Five states — Georgia, Michigan, Pennsylvania, Wisconsin and Oregon — have the highest risk of seeing increased militia activity around the elections: everything from demonstrations to violence.
That’s the conclusion of a new report by ACLED, a crisis-mapping project, and the research group MilitiaWatch. They worked together to map out potential hot spots for militia-style activities around the elections.
Their report looks at states where militias have had recruitment drives and training, where they have cultivated relationships with law enforcement and where there has been substantial engagement in anti-coronavirus-lockdown protests.
Those factors are local indicators of whether militia activity might occur. For example, cultivating relationships with police suggests that law enforcement might view the militia groups as helpful, rather than a threat. And anti-coronavirus-lockdown protests are linked to militia activity because many of those groups believe that the state doesn’t have the authority to impose such restrictions.
The report comes out as the risk of political violence around Election Day by vigilantes or militia-style groups is increasing, researchers say. Far-right, militia-style groups have been busy this year: Their numbers are growing, their online chatter is increasing and their threats are becoming more specific.
“In the conversations that I observe, the heat is higher. The vitriol is greater,” said Megan Squire, a computer science professor at Elon University who studies right-wing extremism and online spaces.
The range of real-world militia activities that could occur include everything from armed demonstrations to voter intimidation to violence. The rhetoric is heated, in part, because a mosaic of groups on the far right with different goals agree on one thing: that President Trump can lose the election only if it’s rigged.
“There’s circulation of rumors of left-wing intervention at the polls or in the election, which has led to individuals and militia groups discussing primarily showing up armed at the polls, like to see if there’s anything suspicious or what they deem suspicious,” said Hampton Stall, the founder of MilitiaWatch, which tracks the right-wing militia movement.
The commentary and planning are getting harder to track online. Facebook and Twitter have cracked down on militia-style groups, but such groups have moved the conversation to other places. Those places include social media networks that are more permissive with the groups’ content and discussion boards where militia members can meet and organize.

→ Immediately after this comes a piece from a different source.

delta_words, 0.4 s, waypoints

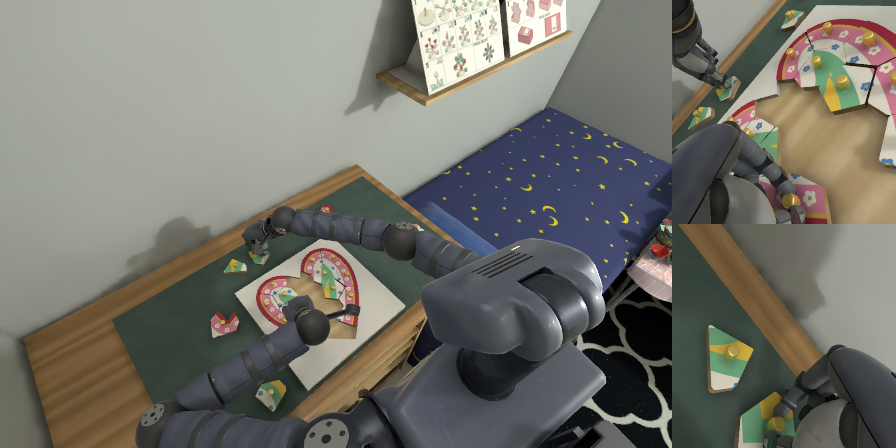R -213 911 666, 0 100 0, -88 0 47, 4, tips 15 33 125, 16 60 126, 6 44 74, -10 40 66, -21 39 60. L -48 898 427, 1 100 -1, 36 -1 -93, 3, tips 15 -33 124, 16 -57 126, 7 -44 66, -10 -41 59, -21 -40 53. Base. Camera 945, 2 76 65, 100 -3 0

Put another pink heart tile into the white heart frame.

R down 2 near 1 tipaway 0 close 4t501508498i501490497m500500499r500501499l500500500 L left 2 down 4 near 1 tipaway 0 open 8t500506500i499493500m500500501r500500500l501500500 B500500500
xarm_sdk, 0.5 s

“It becomes a lot harder for people like me and my colleagues to track them, because we watch them kind of splinter into other places,” said Cassie Miller, a senior research analyst at the Southern Poverty Law Center.

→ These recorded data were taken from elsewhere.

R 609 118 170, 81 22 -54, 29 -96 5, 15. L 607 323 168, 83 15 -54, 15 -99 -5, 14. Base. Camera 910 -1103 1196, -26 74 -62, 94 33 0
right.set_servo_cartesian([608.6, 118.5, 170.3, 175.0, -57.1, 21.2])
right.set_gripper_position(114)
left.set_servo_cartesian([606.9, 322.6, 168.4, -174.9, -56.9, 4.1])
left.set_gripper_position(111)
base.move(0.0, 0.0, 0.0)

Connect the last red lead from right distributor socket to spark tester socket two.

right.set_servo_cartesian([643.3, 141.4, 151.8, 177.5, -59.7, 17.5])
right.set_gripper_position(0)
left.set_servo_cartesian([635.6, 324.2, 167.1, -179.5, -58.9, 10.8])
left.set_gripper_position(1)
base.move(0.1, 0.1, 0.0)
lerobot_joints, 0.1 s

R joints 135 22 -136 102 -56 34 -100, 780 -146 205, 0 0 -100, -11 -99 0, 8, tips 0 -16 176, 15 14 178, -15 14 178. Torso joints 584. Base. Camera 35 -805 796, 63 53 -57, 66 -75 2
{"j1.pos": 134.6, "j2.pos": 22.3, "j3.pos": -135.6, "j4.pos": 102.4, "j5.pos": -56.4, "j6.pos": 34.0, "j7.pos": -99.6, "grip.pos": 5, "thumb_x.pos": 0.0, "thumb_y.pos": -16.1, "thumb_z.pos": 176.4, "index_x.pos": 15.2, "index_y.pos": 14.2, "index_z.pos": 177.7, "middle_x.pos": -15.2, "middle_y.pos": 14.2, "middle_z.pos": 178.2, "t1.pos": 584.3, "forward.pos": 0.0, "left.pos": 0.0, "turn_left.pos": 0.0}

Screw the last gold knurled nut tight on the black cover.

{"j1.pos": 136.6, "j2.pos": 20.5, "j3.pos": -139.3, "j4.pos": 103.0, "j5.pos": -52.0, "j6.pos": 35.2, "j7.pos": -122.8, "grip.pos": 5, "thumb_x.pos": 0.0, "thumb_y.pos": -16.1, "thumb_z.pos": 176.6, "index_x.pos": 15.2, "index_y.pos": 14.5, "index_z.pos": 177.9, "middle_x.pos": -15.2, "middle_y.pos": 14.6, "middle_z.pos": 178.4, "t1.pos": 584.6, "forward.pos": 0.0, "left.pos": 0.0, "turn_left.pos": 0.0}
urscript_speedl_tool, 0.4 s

The threats by militia-style groups have been growing in number, vitriol and specificity — culminating in things like the alleged plot by six men in Michigan to kidnap that state’s governor, Gretchen Whitmer.

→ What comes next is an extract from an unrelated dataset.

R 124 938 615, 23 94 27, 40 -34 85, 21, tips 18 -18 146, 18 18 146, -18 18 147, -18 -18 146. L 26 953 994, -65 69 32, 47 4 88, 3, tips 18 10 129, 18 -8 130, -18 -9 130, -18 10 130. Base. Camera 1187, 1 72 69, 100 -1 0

“There’s a lot more worst-case-scenario thinking that is leading to fantasizing about violence and very real militarized action that hasn’t really been as widespread in the militia movement as it is now,” said Stall.
A patchwork of federal and state laws against voter intimidation exists to protect the process.
And voting rights activists say they worry that the attention generated by the militias could depress voter turnout. They say that even if there is an increased risk of militia activity, it is important to keep it in perspective.
The risk, says Gerry Hebert of the Campaign Legal Center, is that people may be afraid to go to the polls if there is too much hype around militia rhetoric.
“It is designed to maybe keep people from showing up because they fear that there might be some activity, when, in fact, it’s just a chilling commentary,” he told NPR.
All of this adds to the tensions in an already deeply contested and divisive election season.